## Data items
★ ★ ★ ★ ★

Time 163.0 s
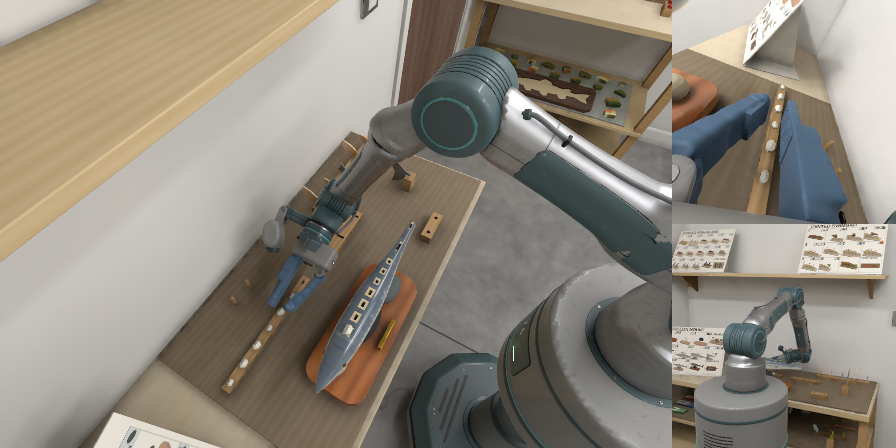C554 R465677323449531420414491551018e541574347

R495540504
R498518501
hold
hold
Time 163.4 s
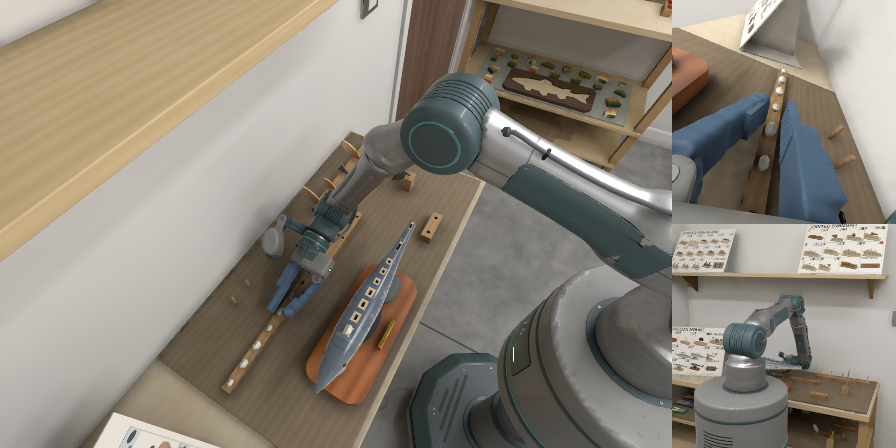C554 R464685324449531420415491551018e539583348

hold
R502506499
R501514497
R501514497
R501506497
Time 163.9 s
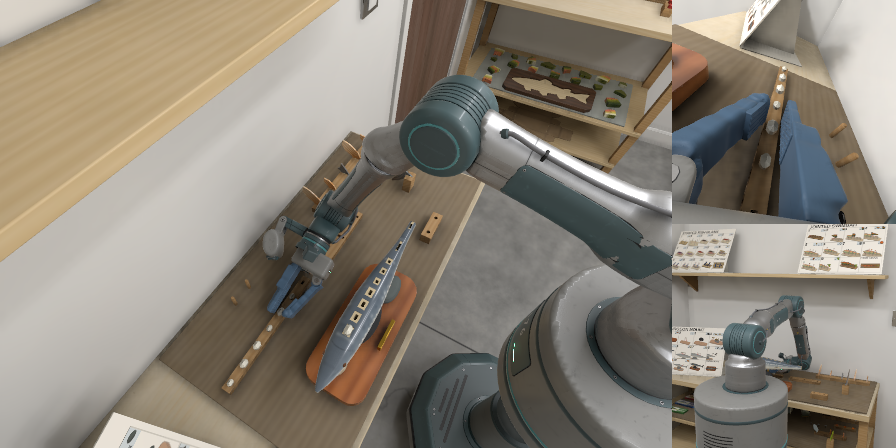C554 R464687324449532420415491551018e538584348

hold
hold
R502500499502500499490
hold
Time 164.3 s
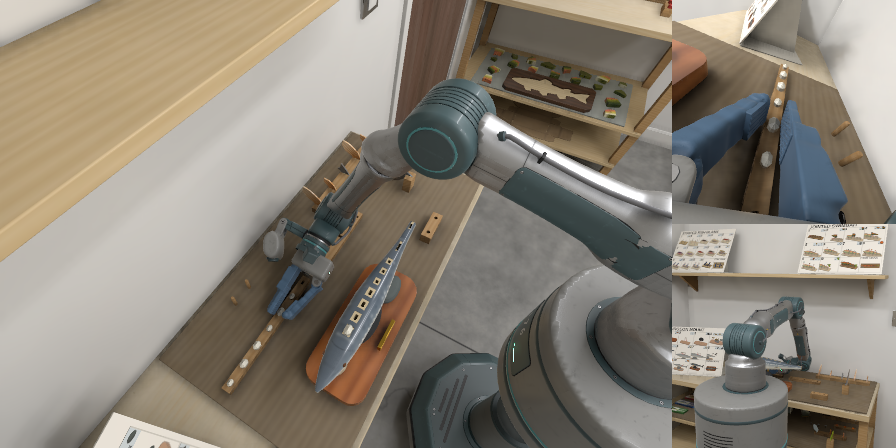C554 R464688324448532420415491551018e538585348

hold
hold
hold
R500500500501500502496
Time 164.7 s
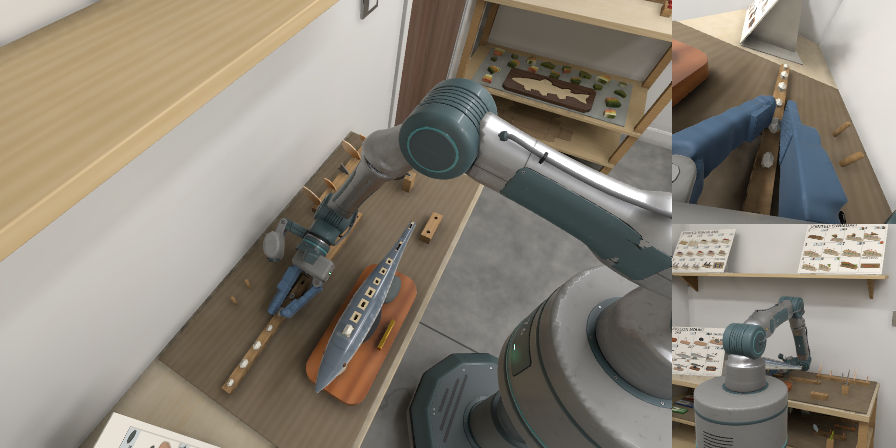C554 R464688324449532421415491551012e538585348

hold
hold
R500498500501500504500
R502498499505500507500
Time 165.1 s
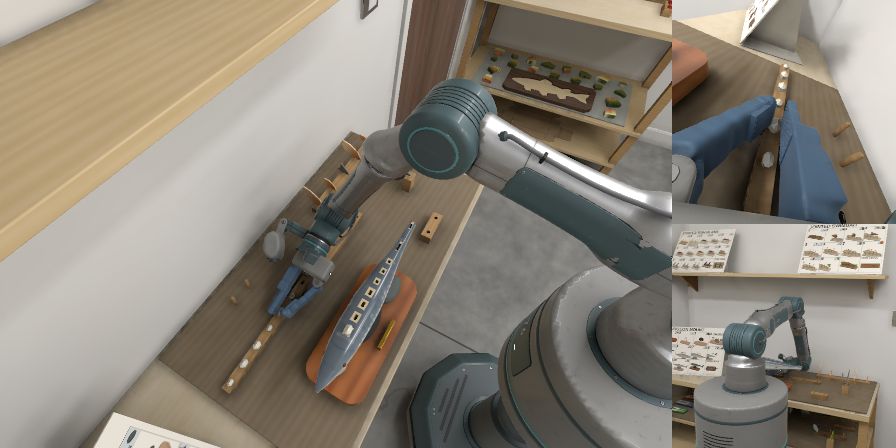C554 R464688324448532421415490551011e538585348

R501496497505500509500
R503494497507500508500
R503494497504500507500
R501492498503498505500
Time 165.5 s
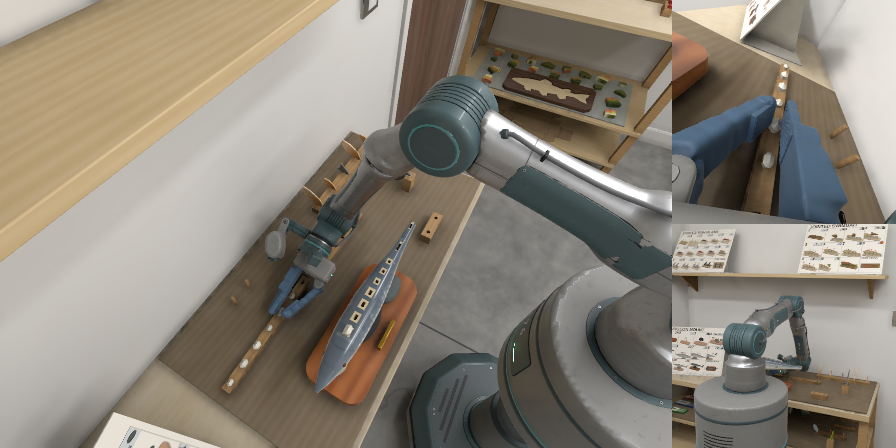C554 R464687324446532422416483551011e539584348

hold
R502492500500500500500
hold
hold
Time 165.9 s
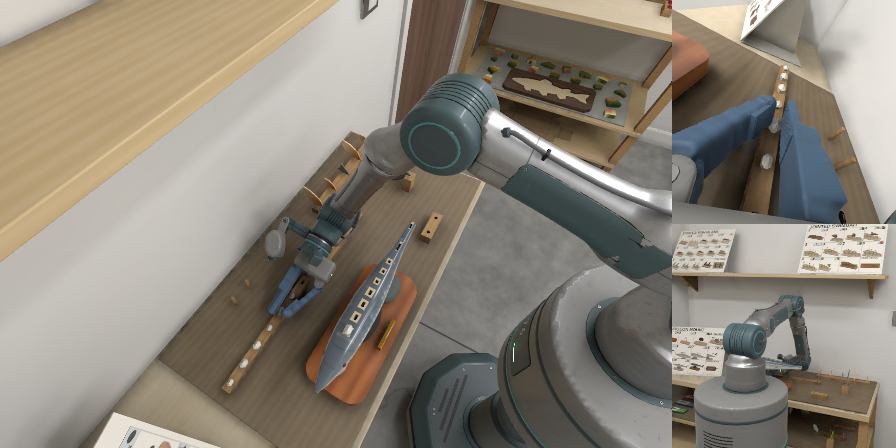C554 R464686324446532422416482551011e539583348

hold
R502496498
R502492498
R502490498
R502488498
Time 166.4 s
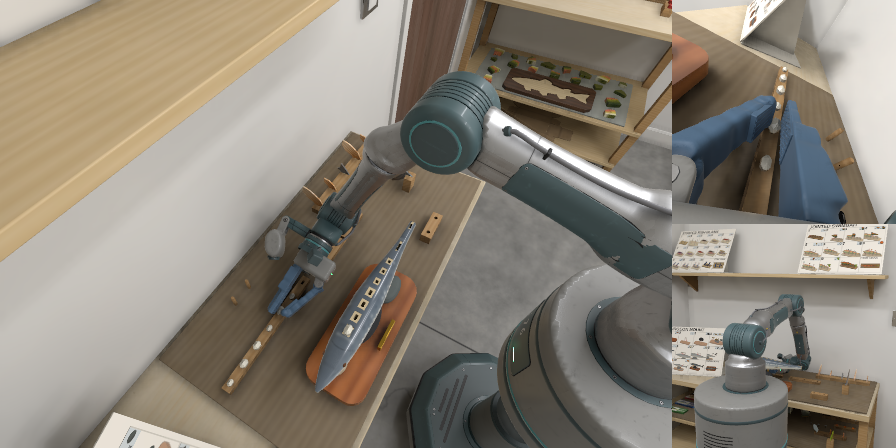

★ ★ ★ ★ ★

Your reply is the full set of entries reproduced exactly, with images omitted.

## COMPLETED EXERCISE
Time 163.0 s
C554 R465677323449531420414491551018e541574347

R495540504
R498518501
hold
hold
Time 163.4 s
C554 R464685324449531420415491551018e539583348

hold
R502506499
R501514497
R501514497
R501506497
Time 163.9 s
C554 R464687324449532420415491551018e538584348

hold
hold
R502500499502500499490
hold
Time 164.3 s
C554 R464688324448532420415491551018e538585348

hold
hold
hold
R500500500501500502496
Time 164.7 s
C554 R464688324449532421415491551012e538585348

hold
hold
R500498500501500504500
R502498499505500507500
Time 165.1 s
C554 R464688324448532421415490551011e538585348

R501496497505500509500
R503494497507500508500
R503494497504500507500
R501492498503498505500
Time 165.5 s
C554 R464687324446532422416483551011e539584348

hold
R502492500500500500500
hold
hold
Time 165.9 s
C554 R464686324446532422416482551011e539583348

hold
R502496498
R502492498
R502490498
R502488498
Time 166.4 s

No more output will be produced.